Remember when I asked you to release yourself to your prejudices in case you’re not an eggplant lover? Well, here the eggplant is the responsible for allowing us to have a creamy spread without adding a gallon of oil.
- Once you have your cream ready it’s the moment of joy. Trust me. These spices are special and they make all the difference on the dish. Of course, that, if you don’t have cumin at home, it’s not a big deal, but, next time you go to the store, if you’re feeling adventurous, I strongly recommend you get some. Season it with salt, pepper (fresh grated is even better) and cumin (to taste). If you’re not used to cumin, go easy on it. Add little by little and try it. It’s a strong spice, but, as I said, makes all the difference. Is the cherry on top of the cake (or, in this case, the cumin on the babaganush).
THAT’S IT! YOU’RE DONE! No, I did not forget the olive oil. I throw ½ table spoon of it when it’s ready to be served. You can also save some fresh mint leaves to finish it or just sprinkle a bit of parsley.
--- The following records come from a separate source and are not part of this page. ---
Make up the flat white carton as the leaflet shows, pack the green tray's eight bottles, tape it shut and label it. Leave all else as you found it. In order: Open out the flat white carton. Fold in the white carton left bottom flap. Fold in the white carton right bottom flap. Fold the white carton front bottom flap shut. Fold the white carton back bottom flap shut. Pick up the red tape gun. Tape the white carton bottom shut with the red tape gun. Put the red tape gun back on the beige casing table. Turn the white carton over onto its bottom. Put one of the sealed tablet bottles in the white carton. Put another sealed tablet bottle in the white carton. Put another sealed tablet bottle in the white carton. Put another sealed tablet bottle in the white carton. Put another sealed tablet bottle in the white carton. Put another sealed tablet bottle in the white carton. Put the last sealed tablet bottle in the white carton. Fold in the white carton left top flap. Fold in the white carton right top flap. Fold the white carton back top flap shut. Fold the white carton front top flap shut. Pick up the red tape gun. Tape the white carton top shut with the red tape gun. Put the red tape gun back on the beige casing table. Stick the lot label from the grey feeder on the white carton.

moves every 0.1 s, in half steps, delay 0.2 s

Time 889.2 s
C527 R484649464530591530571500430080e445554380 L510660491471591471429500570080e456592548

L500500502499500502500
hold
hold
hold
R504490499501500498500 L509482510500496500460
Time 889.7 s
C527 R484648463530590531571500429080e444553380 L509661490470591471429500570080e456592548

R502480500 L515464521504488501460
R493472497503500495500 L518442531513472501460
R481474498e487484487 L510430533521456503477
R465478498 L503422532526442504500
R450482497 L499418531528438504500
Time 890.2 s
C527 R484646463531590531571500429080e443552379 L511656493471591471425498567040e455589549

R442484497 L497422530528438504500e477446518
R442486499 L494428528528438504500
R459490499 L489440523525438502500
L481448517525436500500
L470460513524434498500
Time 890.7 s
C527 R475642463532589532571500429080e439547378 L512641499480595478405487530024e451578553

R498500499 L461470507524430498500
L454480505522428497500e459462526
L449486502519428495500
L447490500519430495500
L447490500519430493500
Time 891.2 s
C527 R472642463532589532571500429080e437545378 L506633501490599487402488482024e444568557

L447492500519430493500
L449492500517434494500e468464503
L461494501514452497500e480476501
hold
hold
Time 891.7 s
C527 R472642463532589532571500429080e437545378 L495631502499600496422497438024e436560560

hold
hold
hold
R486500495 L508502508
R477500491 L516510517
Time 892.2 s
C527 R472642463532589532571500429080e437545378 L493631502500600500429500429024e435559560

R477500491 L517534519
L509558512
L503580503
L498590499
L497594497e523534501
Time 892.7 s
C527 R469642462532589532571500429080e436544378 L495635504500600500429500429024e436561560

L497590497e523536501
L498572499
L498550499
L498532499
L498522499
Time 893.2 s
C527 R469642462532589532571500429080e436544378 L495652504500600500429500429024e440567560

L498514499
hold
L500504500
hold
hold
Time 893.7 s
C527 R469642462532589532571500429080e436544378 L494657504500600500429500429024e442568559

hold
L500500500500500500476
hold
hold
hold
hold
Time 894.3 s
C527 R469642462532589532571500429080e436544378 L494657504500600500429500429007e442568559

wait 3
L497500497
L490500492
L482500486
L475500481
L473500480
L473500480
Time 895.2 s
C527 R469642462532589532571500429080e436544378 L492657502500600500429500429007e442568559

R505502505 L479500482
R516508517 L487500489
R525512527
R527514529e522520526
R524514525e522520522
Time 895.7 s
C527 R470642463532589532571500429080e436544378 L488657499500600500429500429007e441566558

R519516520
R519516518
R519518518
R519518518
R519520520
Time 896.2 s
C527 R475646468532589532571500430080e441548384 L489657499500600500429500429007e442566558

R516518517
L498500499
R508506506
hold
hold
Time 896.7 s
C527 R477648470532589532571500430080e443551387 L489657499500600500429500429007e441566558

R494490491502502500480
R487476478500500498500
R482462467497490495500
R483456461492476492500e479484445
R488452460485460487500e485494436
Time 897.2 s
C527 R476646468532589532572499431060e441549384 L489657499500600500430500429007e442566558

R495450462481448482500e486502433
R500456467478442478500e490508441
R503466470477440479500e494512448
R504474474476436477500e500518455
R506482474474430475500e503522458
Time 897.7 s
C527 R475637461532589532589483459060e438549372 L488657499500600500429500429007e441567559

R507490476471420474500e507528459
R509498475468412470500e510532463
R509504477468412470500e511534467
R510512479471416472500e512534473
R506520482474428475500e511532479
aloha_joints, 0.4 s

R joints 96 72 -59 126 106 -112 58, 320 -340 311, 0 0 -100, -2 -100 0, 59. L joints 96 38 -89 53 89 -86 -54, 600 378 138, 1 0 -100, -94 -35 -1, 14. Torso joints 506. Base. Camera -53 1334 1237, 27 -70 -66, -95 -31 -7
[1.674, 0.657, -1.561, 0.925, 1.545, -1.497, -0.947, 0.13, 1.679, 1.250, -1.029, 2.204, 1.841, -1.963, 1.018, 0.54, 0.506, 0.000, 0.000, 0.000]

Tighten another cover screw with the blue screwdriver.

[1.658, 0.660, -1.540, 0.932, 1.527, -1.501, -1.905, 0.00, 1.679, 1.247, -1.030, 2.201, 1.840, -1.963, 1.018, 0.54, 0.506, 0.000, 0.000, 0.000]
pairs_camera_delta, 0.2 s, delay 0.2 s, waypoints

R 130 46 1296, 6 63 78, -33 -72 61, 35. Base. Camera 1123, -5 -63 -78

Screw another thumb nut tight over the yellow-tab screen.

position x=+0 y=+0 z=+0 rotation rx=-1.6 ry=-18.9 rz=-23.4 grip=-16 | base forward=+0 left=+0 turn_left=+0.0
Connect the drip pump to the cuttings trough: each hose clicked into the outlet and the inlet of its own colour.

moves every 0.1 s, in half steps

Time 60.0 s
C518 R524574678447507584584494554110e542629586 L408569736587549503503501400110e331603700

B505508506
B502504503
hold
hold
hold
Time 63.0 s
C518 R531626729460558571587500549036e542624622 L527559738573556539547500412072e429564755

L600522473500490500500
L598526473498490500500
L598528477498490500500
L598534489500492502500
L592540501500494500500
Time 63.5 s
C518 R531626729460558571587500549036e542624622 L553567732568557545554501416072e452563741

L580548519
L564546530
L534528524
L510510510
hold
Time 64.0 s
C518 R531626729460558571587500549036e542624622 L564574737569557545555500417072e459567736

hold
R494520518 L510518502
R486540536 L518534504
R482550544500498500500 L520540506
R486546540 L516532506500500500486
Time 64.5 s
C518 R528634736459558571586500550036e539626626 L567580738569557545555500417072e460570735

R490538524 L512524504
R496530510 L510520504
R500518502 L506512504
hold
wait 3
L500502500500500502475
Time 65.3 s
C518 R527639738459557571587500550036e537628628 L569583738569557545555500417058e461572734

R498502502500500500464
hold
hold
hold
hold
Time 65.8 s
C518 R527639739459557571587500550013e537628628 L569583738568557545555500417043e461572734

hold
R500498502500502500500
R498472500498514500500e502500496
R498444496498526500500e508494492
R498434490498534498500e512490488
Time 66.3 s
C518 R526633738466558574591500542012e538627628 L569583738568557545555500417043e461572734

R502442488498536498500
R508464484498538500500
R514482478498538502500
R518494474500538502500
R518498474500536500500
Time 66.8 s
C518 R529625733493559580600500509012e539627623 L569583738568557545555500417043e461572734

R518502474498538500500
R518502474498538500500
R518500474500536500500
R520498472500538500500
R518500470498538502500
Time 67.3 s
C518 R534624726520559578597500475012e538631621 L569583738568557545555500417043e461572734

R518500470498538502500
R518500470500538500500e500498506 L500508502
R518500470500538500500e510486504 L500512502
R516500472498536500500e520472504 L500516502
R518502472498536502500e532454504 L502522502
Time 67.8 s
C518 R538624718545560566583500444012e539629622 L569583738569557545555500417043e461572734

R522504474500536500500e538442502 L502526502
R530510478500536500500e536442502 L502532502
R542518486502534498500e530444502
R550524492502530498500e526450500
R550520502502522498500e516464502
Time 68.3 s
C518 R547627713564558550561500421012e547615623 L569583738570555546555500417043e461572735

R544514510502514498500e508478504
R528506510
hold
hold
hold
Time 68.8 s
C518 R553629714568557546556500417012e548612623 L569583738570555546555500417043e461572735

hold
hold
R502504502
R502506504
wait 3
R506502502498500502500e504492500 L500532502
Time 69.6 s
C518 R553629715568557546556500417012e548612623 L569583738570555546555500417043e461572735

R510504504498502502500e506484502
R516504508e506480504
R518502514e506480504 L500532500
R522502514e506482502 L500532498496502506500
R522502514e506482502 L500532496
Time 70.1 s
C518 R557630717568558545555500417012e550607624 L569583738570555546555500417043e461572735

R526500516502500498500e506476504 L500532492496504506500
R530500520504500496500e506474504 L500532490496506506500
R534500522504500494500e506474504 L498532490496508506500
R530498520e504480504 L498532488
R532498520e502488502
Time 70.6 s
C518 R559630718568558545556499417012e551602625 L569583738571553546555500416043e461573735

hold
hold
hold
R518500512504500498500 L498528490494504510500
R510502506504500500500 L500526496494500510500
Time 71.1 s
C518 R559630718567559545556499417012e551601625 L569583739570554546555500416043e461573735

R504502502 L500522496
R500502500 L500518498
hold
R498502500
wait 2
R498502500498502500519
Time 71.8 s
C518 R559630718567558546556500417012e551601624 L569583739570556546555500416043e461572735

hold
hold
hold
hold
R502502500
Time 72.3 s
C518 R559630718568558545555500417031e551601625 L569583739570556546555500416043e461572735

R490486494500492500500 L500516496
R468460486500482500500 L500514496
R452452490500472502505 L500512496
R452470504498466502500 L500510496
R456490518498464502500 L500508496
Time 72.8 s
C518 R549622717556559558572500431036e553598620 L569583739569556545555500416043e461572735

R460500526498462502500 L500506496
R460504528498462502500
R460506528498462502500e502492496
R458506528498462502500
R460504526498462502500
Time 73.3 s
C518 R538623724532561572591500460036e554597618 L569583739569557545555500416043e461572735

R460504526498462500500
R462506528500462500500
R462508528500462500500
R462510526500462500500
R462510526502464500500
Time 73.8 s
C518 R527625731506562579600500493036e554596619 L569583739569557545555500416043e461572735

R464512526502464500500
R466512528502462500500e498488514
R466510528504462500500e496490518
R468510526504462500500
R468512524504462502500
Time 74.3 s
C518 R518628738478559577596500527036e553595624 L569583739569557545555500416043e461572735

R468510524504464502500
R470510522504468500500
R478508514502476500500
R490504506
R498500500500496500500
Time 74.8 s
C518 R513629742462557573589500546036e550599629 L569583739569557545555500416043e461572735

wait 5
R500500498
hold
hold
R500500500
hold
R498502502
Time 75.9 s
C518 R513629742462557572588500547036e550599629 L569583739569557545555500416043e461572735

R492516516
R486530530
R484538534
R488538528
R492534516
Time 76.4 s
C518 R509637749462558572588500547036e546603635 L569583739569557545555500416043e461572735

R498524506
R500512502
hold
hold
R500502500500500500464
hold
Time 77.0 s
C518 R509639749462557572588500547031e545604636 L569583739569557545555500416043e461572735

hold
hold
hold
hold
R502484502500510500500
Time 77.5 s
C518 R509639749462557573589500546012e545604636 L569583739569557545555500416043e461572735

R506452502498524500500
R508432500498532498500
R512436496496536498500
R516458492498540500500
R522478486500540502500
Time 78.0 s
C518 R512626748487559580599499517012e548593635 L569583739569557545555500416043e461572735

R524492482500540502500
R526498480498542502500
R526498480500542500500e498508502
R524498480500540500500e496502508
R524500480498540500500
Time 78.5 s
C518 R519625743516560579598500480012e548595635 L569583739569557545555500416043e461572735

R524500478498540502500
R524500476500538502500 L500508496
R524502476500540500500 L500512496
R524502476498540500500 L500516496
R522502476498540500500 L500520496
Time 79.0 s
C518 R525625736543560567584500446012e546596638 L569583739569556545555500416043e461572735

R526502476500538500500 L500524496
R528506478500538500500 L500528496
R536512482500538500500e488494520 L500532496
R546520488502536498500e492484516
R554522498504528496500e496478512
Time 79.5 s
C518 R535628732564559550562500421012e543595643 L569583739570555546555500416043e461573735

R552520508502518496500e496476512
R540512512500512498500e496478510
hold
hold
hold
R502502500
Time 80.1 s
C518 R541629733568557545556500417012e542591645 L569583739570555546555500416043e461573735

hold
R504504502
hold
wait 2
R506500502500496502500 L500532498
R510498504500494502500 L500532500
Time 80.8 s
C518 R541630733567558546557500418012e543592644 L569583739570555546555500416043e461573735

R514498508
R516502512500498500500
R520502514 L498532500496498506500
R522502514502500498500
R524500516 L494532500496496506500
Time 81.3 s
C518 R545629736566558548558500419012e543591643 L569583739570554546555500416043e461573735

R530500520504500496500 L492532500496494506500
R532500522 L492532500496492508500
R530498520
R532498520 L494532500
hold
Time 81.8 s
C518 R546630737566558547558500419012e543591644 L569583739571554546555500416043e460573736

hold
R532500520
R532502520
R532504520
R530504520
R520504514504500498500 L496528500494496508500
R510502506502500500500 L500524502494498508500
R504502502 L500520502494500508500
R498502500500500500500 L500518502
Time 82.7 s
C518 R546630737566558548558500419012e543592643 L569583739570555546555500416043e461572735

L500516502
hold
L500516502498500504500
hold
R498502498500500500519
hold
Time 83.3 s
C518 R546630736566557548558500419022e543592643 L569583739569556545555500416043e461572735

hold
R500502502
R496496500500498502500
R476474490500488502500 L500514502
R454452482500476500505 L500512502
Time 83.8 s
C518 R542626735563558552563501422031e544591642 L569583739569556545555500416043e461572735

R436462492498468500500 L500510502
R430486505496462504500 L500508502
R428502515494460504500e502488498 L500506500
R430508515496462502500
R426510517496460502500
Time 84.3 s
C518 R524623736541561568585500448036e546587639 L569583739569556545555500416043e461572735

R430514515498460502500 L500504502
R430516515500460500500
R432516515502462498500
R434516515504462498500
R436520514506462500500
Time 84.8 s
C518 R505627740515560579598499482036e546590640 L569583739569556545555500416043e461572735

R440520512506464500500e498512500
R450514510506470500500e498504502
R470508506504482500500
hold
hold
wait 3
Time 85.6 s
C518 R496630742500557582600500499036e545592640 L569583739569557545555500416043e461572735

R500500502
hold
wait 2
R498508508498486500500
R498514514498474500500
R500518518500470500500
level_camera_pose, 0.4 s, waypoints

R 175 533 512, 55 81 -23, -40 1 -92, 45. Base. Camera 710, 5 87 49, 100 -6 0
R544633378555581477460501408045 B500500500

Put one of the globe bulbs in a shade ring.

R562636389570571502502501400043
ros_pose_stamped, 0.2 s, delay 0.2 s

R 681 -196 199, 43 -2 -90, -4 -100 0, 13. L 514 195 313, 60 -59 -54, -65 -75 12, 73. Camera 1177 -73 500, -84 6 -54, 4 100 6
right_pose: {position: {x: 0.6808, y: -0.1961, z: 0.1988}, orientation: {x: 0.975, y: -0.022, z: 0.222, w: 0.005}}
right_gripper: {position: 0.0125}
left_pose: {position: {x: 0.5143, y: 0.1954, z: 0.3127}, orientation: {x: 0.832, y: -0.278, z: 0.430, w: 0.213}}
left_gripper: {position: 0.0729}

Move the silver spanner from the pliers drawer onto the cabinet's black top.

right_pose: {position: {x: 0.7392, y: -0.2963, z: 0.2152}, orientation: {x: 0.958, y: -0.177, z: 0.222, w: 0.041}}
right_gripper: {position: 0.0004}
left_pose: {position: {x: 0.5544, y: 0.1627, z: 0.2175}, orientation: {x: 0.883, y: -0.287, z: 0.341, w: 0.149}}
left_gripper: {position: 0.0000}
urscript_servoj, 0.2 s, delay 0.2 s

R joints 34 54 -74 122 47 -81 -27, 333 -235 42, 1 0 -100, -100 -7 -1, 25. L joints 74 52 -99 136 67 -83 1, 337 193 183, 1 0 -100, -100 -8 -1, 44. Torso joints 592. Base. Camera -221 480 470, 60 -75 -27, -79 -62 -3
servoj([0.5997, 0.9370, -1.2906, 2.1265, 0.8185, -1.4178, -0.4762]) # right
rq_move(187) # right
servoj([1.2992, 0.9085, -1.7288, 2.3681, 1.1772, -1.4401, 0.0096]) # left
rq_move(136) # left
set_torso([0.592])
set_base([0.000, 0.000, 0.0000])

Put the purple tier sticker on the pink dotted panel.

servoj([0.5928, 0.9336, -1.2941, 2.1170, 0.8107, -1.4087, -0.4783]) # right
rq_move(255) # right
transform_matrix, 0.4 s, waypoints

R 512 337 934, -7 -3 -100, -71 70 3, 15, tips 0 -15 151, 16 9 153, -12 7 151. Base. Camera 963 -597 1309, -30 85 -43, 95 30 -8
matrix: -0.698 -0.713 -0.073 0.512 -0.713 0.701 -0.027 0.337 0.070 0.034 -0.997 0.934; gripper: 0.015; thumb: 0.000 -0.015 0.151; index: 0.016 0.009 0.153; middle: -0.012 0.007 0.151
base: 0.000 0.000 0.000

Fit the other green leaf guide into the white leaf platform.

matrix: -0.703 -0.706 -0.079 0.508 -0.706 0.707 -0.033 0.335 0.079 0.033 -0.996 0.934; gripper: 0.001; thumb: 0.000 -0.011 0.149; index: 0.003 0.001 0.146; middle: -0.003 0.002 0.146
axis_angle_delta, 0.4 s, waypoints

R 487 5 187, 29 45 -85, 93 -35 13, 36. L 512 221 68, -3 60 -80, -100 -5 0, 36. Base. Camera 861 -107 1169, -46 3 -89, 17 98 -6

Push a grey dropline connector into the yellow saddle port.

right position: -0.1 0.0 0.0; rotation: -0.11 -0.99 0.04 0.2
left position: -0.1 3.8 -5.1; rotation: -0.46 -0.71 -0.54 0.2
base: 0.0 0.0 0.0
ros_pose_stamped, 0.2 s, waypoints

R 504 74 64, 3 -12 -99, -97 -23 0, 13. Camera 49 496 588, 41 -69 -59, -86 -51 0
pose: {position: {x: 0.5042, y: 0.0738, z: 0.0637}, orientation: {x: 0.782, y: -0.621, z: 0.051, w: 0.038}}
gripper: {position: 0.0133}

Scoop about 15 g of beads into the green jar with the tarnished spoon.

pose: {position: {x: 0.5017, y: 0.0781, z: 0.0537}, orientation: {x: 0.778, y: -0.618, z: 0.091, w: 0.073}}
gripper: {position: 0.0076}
You can keep it on the fridge for about a week in a sealed jar. That means that you can make a lot of it and you’ll have it in hand. It’s great with bread, or you can have it as a side dish for grilled chicken or fish. I use it to top that crusty flourless pie we already made here. My favorite way of having it it, of course, with baked falafel and feta cheese.
I just think you should go ahead and try this caviar, spread, babaganush or whatever you may wish to call it. It’s so simple, versatile and tasty that’s almost hard to believe it’ll work. But I DO promise it will!